Chinese leading electric car manufacturer BYD received direct state subsidies of approximately EUR 220 million in 2020, rising to EUR 2.1 billion in 2022. In terms of business revenues, direct subsidies increased from 1.1 percent in 2020 to 3.5 percent in 2022. This is the result of an investigaton by Germany’s Kiel Institute For The World Economy.
Additionally, BYD receives significantly more purchase premiums for electric cars in China compared to other domestic manufacturers like GAC or foreign companies producing locally, such as Tesla or VW’s joint ventures, the study says.
However, the figures clearly understate the true scale and scope of green technology subsidies in China, ss BYD also benefits from subsidies to battery producers through lower input prices, as well as subsidies to buyers of battery electric vehicles, thus stimulating demand.
China’s massive state subsidies are not limited to EV cars. According to a very conservative estimate, industrial subsidies in China amounted to around EUR 221 billion or 1.73% of Chinese GDP in 2019.
The authors urge the European Union to engage in negotiations with the Beijing government amidst the recently initiated anti-subsidy proceeding against imports of electric vehicles from China, aiming to persuade China to withdraw subsidies particularly harmful to the EU. Given China’s current macroeconomic weakness, its relative strength in green technology sectors, and its tensions with the US, the authors see a realistic chance of successful negotiations.
Next week, German chancellor is visiting China, accompanied by an induszry delegation.
There are some comments like this, suggesting that the commentators didn’t even click the link.
China is investing government money into electric car companies so they can produce more of them for cheaper. this gives them a competitive edge against electric car companies in EU that arent being bolstered by government subsidies.

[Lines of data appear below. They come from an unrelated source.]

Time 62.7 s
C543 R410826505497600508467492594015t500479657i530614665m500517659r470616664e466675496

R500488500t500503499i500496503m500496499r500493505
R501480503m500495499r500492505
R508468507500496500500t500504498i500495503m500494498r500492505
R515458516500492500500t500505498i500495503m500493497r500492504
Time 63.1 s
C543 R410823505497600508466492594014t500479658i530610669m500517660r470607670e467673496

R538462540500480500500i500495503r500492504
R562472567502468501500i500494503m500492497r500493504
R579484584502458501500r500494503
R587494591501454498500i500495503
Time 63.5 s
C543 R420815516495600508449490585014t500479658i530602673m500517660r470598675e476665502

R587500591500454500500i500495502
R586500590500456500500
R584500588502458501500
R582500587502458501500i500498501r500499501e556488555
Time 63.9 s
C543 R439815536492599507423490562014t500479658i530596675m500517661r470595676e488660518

The EU has two options: one, the environmental option, they compete by subsidizing their own car companies to produce electric vehicles, which would accelerate the effort to stop relying on fossil fuels and reduce emissions by having two regional markets focused on vehicle electrification. Or two, the capitalism option, they compete by pressuring China to drop their subsidies, which would slow down efforts to stop relying on fossil fuels as neither regional market is focused on vehicle electrification.

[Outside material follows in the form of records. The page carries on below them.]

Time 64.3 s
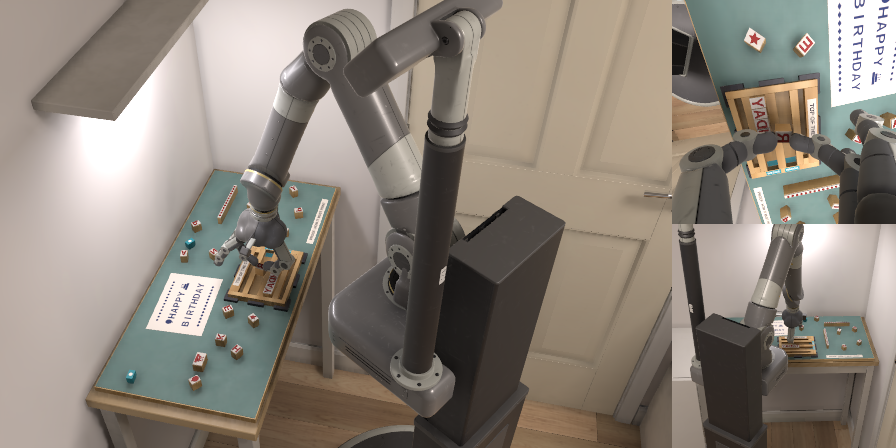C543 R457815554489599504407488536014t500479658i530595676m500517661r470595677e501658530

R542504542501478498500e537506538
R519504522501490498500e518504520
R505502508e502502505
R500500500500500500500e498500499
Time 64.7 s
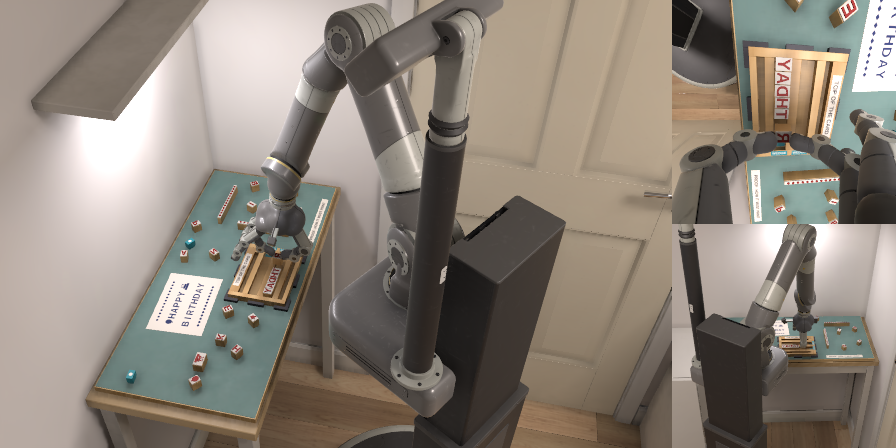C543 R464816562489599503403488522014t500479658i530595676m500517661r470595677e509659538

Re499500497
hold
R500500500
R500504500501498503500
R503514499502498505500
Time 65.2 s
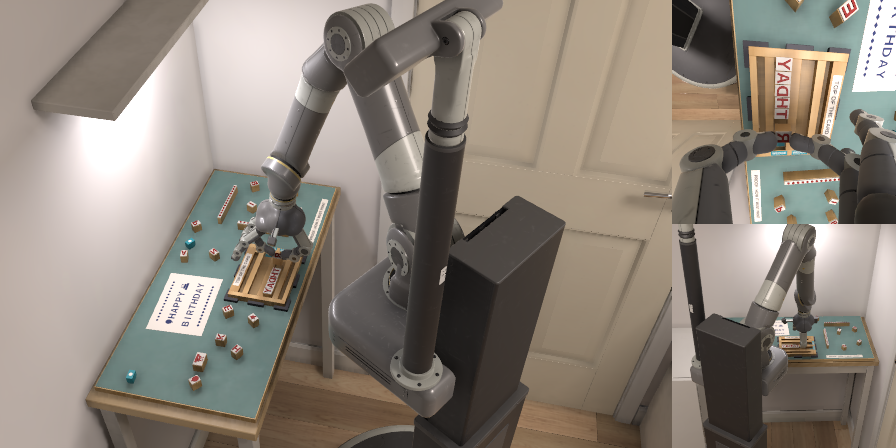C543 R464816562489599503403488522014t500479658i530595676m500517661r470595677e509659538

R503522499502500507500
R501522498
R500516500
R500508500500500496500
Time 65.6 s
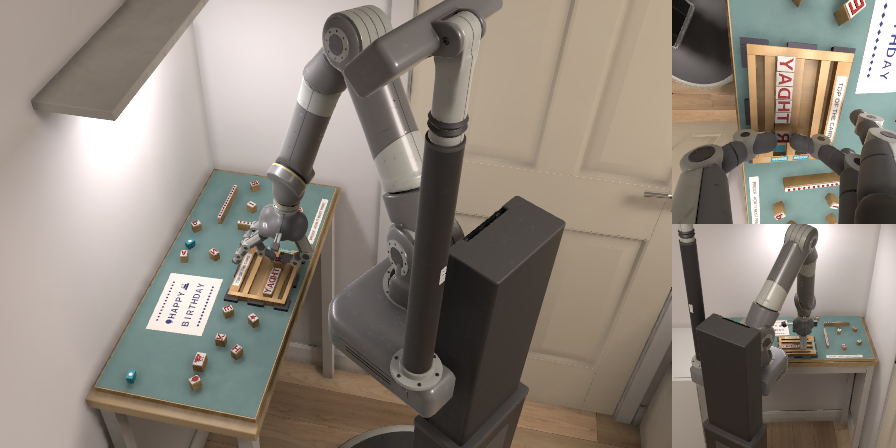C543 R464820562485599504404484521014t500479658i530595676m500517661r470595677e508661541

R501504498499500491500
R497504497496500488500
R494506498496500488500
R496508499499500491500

from your article, “The authors urge the European Union to engage in negotiations with the Beijing government amidst the recently initiated anti-subsidy proceeding against imports of electric vehicles from China, aiming to persuade China to withdraw subsidies particularly harmful to the EU.”
ensuring we stay on track for the absolute worst timeline for humanity.
@blazera@lemmy.world
Your positive framing of China’s economic policy is completley out of touch. It really helps to read more than a few lines of a post. The negative consequences of Chinese subsidies are obvious in tbe country’s domestic market, and there’s no reason to copy that for the world.
China’s EV price war is killing brands and infuriating consumers
And this is just one example. Read the study, find more research, tere is a lot.of it.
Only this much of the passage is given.